What's Reddit Going to Do With Money Made Off Stolen Celebrity Nudes?

When partakers of /r/thefappening attempted to donate money to make some sort of statement about how trafficking in stolen celebrity nude photos didn’t make them total cretins, multiple charities rejected their crusty money. But what of Reddit itself?

Wired talked to the man who founded /r/thefappening, 33-year-old call-center salesman John Menese. He claims that before admins finally banned his subreddit, it generated enough cash to run the company’s servers for almost a month. Specifically, 27 days. Which is pretty fucking shocking! How he arrived at that figure:

That statistic, he says, is based on how many times members of the subreddit paid for so-called Reddit “gold,” the $3.99-per-month premium accounts that users often gift to each other to bestow a few extra features and prestige. Each subreddit publicly displays the amount of server time paid for by its members’ Reddit gold, and Menese tracked his forum’s contribution until just before it went offline.

So basically a bunch of users bought subscriptions for other users. Ars Technica ran through how much cash that actually translates to (assuming Mr. Meneses is, er, a reliable narrator, which is a pretty damn big assumption!):

For the back of napkin math, 27 days multiplied by 24 hours is a total of 648 hours. Dividing 648 hours by 4.6 equals 140.9. And 140.9 subscriptions at $3.99 a piece would be $562 earned per server. reddit presumably has quite a few servers, and this take doesn’t include what the site would have also made from display and self-serve ads.

Since nobody knows how many servers Reddit runs on, people are throwing around estimates wildly varying estimates for total dollars made. But (big big but) the server-time calculations displayed for each subreddit are actually per server (source), so it’s probably less than a thousand bucks. (And it’s worth noting that any gains were weighed against the fact employees had to drop everything and scramble to keep the site up, under the flood of increased traffic.)

And, of course, they still get to keep all those pageviews.

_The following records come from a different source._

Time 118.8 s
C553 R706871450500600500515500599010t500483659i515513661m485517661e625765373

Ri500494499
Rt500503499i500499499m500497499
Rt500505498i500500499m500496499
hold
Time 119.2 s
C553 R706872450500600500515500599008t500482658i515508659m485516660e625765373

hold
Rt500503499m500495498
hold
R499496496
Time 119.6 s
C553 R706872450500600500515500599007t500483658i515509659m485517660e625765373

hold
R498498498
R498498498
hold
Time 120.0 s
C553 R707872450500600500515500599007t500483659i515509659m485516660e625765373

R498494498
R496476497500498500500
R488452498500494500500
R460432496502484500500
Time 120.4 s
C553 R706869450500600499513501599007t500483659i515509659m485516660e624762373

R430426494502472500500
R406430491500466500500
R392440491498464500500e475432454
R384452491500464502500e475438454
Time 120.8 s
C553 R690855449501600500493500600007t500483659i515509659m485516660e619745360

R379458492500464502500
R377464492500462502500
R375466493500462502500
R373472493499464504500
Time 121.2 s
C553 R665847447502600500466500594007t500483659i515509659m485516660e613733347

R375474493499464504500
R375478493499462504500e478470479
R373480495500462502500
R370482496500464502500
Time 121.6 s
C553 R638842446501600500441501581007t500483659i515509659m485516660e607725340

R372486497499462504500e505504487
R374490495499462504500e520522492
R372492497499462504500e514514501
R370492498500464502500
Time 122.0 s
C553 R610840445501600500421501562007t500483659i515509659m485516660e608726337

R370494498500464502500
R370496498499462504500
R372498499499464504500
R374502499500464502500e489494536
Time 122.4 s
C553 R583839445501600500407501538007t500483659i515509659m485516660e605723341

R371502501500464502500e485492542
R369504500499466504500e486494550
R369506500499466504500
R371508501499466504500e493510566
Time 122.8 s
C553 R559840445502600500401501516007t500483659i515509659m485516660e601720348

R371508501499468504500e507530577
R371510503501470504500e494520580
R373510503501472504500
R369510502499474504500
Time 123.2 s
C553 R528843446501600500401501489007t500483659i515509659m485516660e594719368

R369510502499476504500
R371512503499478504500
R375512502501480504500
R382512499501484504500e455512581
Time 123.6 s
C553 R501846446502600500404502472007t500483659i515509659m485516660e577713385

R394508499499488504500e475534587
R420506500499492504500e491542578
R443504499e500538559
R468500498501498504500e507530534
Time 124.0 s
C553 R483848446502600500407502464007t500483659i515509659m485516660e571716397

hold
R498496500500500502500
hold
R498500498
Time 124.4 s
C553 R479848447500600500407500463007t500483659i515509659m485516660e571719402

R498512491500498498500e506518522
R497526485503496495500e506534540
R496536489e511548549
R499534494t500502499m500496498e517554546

Reddit is, thus far, merely hemming and hawing about whatever money they might’ve made. Said admin Jason Harvey in an explanation on the site:

This is a tricky issue, one which we haven’t figured out yet and that I’d welcome input on. Gold was purchased by our users, to give to other users. Redirecting their funds to a random charity which the original payer may not support is not something we’re going to do. We also do not feel that it is right for us to decide that certain things should not receive gold. The user purchasing it decides that. We don’t hold this stance because we’re money hungry (the amount of money in question is small).

But even if it isn’t much cash, the donations that Water.org and the Prostate Cancer Foundation gently but firmly rejected weren’t an enormous fortune, either. Seems like now would be a good time to pull out the corporate checkbook or hit the refund button—whichever floats Reddit’s boat.